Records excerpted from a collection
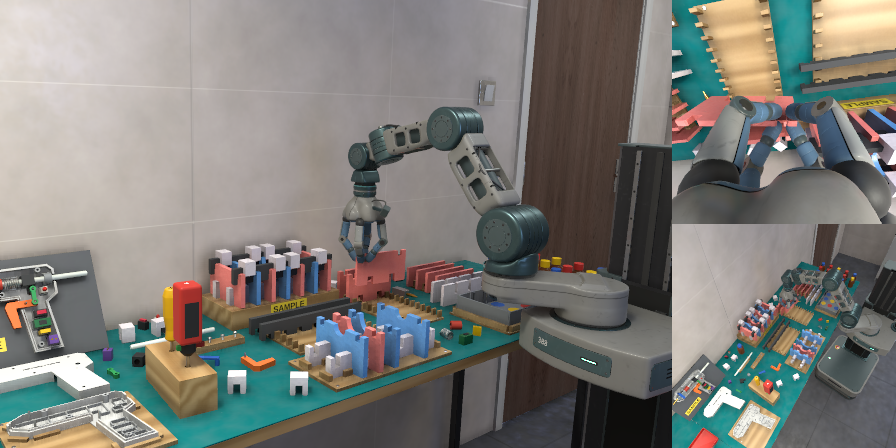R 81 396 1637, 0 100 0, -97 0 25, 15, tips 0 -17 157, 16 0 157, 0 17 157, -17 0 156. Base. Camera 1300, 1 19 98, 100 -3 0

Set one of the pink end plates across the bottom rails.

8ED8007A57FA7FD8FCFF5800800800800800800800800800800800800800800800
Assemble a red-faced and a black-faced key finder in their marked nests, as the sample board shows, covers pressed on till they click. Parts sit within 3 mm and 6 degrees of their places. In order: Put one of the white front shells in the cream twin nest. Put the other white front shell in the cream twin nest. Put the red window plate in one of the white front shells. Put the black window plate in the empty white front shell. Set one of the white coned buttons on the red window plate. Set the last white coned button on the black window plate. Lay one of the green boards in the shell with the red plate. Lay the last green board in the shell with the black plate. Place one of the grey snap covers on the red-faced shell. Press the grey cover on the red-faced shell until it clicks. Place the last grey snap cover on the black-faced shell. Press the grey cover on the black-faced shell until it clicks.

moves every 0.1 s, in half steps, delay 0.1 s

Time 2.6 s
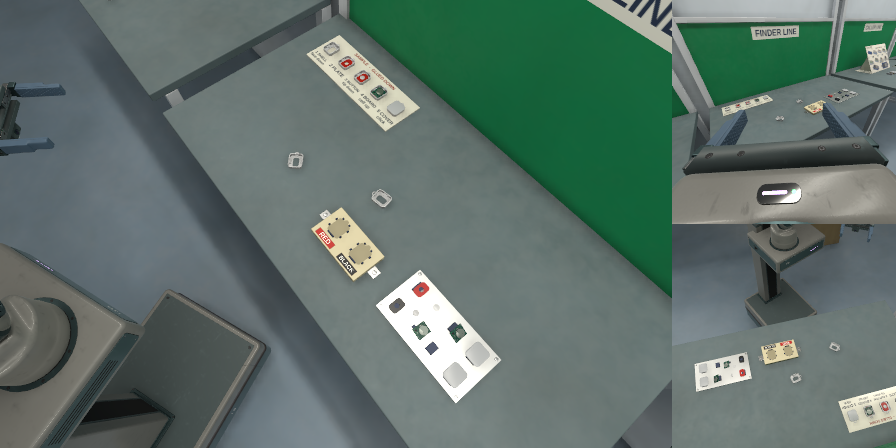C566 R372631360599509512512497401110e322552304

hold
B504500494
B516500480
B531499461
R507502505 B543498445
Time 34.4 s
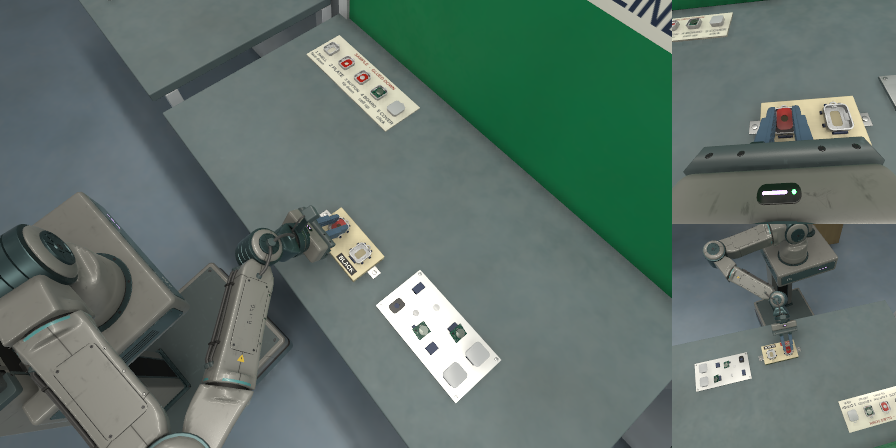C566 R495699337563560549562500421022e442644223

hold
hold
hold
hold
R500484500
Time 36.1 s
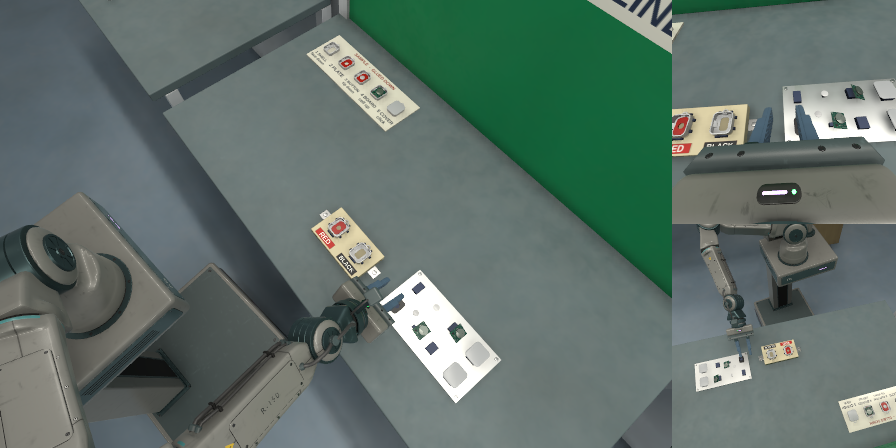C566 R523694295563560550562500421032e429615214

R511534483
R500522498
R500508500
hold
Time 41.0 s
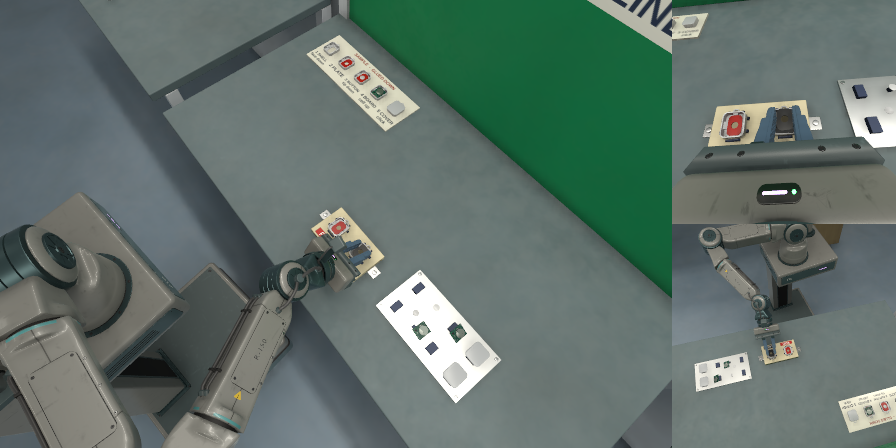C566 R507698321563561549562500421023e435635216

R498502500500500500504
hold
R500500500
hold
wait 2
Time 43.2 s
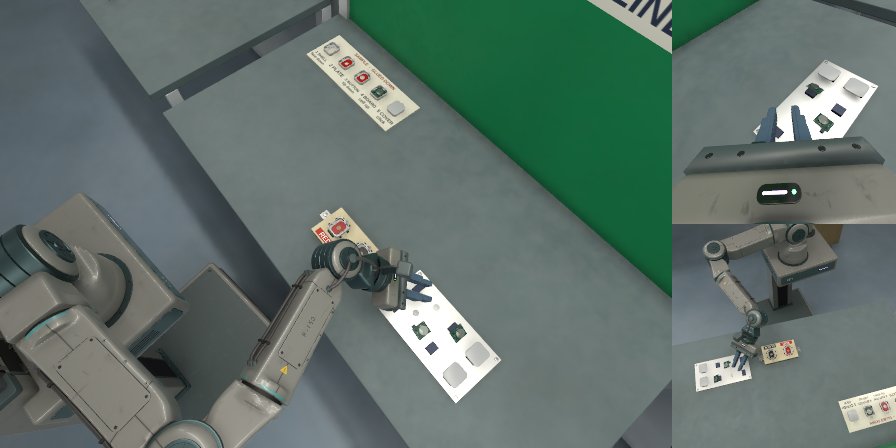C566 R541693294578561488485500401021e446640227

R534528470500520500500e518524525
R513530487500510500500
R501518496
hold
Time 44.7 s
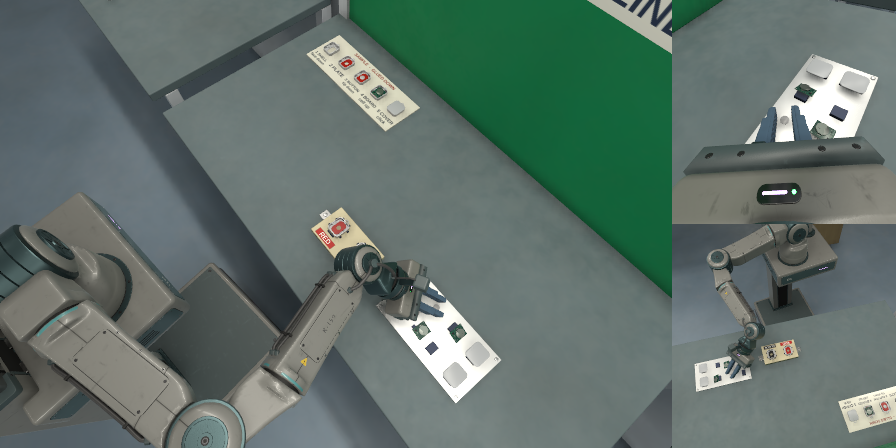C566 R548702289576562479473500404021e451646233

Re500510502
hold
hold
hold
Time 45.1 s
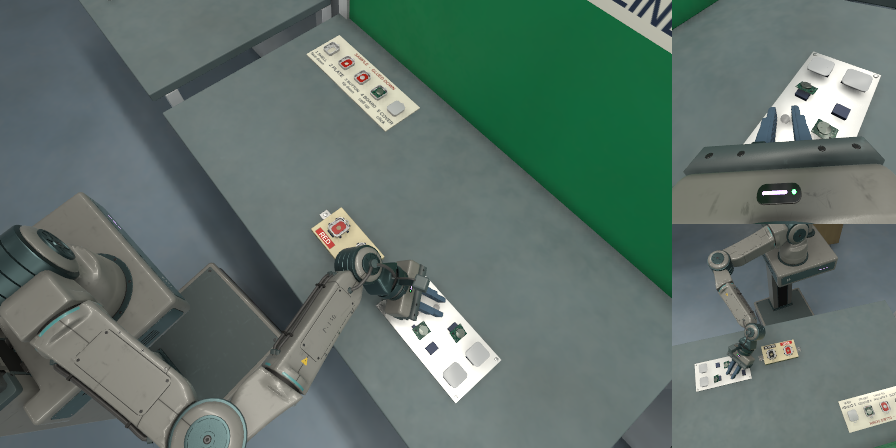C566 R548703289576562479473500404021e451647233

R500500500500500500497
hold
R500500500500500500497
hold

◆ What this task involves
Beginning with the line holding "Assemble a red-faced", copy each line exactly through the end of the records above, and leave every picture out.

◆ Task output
Assemble a red-faced and a black-faced key finder in their marked nests, as the sample board shows, covers pressed on till they click. Parts sit within 3 mm and 6 degrees of their places. In order: Put one of the white front shells in the cream twin nest. Put the other white front shell in the cream twin nest. Put the red window plate in one of the white front shells. Put the black window plate in the empty white front shell. Set one of the white coned buttons on the red window plate. Set the last white coned button on the black window plate. Lay one of the green boards in the shell with the red plate. Lay the last green board in the shell with the black plate. Place one of the grey snap covers on the red-faced shell. Press the grey cover on the red-faced shell until it clicks. Place the last grey snap cover on the black-faced shell. Press the grey cover on the black-faced shell until it clicks.

moves every 0.1 s, in half steps, delay 0.1 s

Time 2.6 s
C566 R372631360599509512512497401110e322552304

hold
B504500494
B516500480
B531499461
R507502505 B543498445
Time 34.4 s
C566 R495699337563560549562500421022e442644223

hold
hold
hold
hold
R500484500
Time 36.1 s
C566 R523694295563560550562500421032e429615214

R511534483
R500522498
R500508500
hold
Time 41.0 s
C566 R507698321563561549562500421023e435635216

R498502500500500500504
hold
R500500500
hold
wait 2
Time 43.2 s
C566 R541693294578561488485500401021e446640227

R534528470500520500500e518524525
R513530487500510500500
R501518496
hold
Time 44.7 s
C566 R548702289576562479473500404021e451646233

Re500510502
hold
hold
hold
Time 45.1 s
C566 R548703289576562479473500404021e451647233

R500500500500500500497
hold
R500500500500500500497
hold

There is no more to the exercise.